Little is known about the interactions between fragrant agrimony and other species. The British database of insects and their food plants lists only one aphid, Acyrthosiphon malvae (Mosley, 1841) that has been observed on this plant. The hooked seeds are ideal for facilitating dispersal by animals, but which are primarily involved is not known.

==Distribution==
The native distribution of fragrant agrimony is thought to include almost all of Europe and South Africa, but none of the territory between.

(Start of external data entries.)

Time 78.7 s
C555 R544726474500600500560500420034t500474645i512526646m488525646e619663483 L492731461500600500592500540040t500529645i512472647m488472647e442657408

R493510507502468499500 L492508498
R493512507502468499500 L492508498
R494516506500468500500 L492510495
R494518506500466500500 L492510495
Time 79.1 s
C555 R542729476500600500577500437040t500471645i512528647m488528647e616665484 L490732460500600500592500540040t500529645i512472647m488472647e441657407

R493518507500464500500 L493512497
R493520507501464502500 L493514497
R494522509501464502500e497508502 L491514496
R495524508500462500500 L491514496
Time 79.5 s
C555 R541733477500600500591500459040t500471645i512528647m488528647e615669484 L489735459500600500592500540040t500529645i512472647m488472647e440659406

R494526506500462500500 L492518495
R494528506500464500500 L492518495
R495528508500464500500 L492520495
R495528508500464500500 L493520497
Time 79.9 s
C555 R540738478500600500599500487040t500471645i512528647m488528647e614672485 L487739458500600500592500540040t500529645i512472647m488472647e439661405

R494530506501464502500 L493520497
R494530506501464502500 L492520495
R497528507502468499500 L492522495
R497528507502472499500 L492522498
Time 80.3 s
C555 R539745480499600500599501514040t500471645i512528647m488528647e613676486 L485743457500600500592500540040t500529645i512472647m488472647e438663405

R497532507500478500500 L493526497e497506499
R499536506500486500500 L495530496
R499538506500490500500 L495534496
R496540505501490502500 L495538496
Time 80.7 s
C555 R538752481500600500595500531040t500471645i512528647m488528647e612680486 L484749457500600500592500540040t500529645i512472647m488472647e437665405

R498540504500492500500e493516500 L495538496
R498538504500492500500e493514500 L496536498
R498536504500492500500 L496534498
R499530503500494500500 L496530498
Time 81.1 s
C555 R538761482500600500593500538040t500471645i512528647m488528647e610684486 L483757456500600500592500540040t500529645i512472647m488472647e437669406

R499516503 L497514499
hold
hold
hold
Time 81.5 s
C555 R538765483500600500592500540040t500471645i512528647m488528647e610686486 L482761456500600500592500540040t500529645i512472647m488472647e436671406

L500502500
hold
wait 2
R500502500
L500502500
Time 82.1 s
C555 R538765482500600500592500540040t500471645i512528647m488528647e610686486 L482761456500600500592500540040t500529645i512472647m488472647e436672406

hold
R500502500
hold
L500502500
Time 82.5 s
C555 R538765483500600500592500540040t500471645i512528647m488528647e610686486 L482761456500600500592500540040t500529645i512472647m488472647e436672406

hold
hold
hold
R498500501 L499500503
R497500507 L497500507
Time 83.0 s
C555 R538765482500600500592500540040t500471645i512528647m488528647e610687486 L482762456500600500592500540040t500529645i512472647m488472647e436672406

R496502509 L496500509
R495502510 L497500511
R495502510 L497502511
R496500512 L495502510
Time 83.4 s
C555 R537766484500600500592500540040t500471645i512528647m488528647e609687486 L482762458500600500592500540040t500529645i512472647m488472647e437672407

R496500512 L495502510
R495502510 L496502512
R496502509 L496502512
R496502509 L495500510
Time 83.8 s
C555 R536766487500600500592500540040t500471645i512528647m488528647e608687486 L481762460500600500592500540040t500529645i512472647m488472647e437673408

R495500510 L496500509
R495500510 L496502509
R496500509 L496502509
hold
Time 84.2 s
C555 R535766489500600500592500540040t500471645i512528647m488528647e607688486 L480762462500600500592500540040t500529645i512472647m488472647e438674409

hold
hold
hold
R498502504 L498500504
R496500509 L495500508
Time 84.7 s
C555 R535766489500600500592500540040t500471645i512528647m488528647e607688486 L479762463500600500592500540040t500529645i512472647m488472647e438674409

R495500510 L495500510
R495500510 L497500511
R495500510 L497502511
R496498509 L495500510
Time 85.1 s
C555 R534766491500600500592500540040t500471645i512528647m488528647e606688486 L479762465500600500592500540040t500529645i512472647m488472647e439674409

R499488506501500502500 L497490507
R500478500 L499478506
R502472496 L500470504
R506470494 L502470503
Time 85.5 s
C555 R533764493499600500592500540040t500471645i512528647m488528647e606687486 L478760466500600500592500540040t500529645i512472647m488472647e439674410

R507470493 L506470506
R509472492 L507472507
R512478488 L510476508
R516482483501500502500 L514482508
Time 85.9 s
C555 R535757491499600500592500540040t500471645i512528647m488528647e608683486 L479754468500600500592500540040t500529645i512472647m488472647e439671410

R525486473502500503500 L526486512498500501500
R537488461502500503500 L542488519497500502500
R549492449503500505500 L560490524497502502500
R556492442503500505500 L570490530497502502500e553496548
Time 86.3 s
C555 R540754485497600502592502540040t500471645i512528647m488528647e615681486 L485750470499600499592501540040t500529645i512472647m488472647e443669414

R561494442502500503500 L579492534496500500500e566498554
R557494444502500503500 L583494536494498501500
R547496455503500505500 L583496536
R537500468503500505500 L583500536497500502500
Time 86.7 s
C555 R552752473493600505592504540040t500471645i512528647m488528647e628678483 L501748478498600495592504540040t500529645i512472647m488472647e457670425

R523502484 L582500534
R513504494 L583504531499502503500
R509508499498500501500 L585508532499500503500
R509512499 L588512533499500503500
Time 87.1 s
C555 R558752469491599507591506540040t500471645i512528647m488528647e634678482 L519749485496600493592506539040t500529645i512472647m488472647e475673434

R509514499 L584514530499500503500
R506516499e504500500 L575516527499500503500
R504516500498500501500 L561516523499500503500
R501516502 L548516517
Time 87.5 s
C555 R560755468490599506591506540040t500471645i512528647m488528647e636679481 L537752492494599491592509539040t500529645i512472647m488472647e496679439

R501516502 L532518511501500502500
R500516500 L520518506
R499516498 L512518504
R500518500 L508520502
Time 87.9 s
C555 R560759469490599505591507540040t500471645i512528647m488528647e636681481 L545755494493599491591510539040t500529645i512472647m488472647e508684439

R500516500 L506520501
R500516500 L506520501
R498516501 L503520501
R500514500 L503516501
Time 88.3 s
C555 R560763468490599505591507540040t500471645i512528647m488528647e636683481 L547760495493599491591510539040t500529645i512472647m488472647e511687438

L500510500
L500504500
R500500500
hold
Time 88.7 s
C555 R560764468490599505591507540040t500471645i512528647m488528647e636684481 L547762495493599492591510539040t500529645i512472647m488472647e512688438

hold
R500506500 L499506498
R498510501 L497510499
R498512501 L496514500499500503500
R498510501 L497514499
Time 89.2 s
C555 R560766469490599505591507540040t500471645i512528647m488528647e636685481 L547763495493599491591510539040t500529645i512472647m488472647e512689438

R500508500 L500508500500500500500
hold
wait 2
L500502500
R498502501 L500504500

This strikingly disjunct distribution is highly unusual and could be due to transportation of the seeds by migrating wild birds or a more recent introduction by humans. In South Africa, however, it is considered native and is officially categorised as "least concern", although some sources, such as the citizen science website iNaturalist, describe it as invasive there.

==Uses==
Fragrant agrimony is palatable to livestock and occurs in grazed woodland, meadows and pastures. Like other species of agrimony, it is reported to have beneficial effects on the health of experimental animals and to reduce inflammation in cells in vitro. Chemicals under investigation include the bitter-tasting compound agrimoniin and various flavonoids.
Agrimony is often touted as having health benefits in humans, although medical sources stress that evidence about efficacy and safety is generally lacking. Claims about its use in the past may be exaggerated: the Roman author Celsus, who was influential in medicine for over a thousand years, only mentions agrimony as a possible cure for snake bites.

With its bitter taste, agrimony is popular in herbal teas. Most advertisements for herbal teas specify common rather than fragrant agrimony, but it is not always clear that people have differentiated between the two.